The firm offers network services, cloud solutions, voice and data centre services to the financial services sector, telecommunication companies, government, corporate sector and small and medium enterprises (SMEs). 
“Our National and Global MPLS is a secure network that allows organisations to interconnect and operate seamlessly across their branches,” says Kennedy Chinganya, the managing director, MTN Business Kenya.
Businesses are migrating from investing in ICT hardware and software, and shifting to MTN.
“This has informed us to invest in a tier III data centre which is hosting our cloud infrastructure and has the capacity to host customers looking for remote co-location services,” says Mr Chinganya.
“We have invested in advanced threat detection and remediation to ensure that customers hosted on our cloud platform are protected from the emerging cyber-attacks.”

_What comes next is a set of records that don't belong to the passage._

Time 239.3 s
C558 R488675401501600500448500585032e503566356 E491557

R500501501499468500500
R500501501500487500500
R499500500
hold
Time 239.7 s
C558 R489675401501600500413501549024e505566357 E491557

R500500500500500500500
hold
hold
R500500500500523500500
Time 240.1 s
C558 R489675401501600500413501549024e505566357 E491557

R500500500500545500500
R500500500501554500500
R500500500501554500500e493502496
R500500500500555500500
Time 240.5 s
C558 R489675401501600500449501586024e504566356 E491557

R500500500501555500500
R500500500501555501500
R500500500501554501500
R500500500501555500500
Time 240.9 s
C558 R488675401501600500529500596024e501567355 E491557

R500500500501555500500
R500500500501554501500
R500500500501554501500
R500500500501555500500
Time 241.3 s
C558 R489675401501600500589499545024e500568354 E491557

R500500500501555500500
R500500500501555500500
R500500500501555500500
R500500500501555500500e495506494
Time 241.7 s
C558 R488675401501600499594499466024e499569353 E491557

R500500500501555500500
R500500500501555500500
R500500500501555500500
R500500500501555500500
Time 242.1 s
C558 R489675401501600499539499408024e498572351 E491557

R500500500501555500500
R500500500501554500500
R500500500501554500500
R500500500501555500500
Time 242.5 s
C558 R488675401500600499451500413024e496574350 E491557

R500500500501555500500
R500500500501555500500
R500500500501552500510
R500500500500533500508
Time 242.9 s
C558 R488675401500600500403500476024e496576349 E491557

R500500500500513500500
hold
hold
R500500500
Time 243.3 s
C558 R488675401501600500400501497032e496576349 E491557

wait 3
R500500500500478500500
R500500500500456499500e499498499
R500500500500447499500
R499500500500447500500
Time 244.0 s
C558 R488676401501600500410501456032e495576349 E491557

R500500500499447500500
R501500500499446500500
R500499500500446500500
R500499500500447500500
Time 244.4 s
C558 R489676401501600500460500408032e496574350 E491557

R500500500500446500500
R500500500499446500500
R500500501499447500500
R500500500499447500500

MTN Cloud gives businesses a cost-effective virtual data centre that can easily scale as their compute and storage needs grow.
The firm has invested in another data centre in cloud infrastructure in Mombasa. This is to primarily deliver disaster recovery for the Nairobi Platform as well as provide cloud services and co-location for the coastal region and other international markets.
The Cyber Resilience Think Tank created by email and data security company, Mimecast, defines this phrase as, “An organisation’s capacity to adapt and respond to adverse cyber events – whether the events are external or internal, malicious or unintentional – in ways that maintain the confidentiality, integrity and availability of whatever data and services are important to the organisation.”
‘Big Four’ agenda
With respect to the ‘Big Four’ agenda, MTN Kenya is poised to play a key role in the realisation of universal healthcare in Kenya by leveraging on technology solutions to address some of the health sector challenges.
“We can partner with the health sector in telemedicine such that doctors are able to diagnose patients in remote locations across Kenya through MTN cloud and network platform,” Mr Chinganya says.